Injecção de adrenalina no Pacto de Estabilidade!  

Via Valete Fratres:

Brussels wins crucial court case over euro rules

«(..)the European Court of Justice annulled the decision of the Council to suspend a disciplinary procedure against France and Germany for repeatedly breaking the euro rules.

(...)

This represents a landmark victory for the Brussels executive and affirms its role as the supervisor of EU economic policy.

But there are few legal precedents to point to what might happen next.

(...) finance ministers may have to take another decision based on the Commission recommendations that the Council illegally rejected.

However, member states are unlikely to share a single opinion on the ruling. Germany and France, which could be fined up to 10 and seven billion euro respectively, will be outraged.
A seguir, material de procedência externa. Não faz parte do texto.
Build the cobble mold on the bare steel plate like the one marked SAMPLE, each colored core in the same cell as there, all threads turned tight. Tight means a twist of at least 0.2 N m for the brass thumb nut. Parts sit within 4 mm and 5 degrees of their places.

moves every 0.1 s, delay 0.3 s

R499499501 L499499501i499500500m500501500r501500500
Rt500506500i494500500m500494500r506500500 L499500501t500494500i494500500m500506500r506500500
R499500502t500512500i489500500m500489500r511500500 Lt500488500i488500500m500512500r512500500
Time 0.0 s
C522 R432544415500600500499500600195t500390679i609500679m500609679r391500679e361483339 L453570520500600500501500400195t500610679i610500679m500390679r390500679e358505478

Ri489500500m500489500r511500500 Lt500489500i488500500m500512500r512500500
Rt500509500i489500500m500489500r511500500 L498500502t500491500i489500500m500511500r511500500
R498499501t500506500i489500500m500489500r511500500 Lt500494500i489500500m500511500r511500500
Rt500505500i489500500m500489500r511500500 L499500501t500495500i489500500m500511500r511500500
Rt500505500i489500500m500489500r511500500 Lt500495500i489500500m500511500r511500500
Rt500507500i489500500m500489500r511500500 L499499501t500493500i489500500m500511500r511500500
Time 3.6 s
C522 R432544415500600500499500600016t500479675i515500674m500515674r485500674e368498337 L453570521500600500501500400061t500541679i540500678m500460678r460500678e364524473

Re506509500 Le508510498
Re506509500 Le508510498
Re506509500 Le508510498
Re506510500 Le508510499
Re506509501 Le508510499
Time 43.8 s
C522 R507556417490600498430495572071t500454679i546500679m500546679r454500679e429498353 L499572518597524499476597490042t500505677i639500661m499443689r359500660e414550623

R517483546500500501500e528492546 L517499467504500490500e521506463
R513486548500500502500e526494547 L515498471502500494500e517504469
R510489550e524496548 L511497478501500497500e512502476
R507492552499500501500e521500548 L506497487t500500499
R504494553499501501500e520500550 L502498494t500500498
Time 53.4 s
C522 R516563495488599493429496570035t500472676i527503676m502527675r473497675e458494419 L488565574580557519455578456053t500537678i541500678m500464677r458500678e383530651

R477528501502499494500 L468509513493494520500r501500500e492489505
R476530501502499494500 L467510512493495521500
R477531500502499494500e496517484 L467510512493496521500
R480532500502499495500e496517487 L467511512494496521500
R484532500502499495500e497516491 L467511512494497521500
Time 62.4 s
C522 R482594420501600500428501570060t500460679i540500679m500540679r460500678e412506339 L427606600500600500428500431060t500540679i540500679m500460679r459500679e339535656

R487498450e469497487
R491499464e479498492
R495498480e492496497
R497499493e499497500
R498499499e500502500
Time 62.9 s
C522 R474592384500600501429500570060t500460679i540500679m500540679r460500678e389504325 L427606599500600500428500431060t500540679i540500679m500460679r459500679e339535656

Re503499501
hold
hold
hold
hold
But the Netherlands, which currently holds the EU presidency, has frequently called for a strict interpretation of the rules underpinning the euro and is likely to welcome the judgement»


Sempre achei que as leis que existem são para cumprir. Se não se gosta, mudam-se. Portugal sofreu para cumprir as metas do Pacto e os ricos safam-se? Não, acarretem as consequências. Afinal foi Kohl que impôs muitas das regras para proteger o Euro e manter uma moeda forte como o Marco era. Aparece o Schröder e já não lhe convem...
Só não percebo porque é que a Manuela Ferreira Leite votou a favor da não-penalização...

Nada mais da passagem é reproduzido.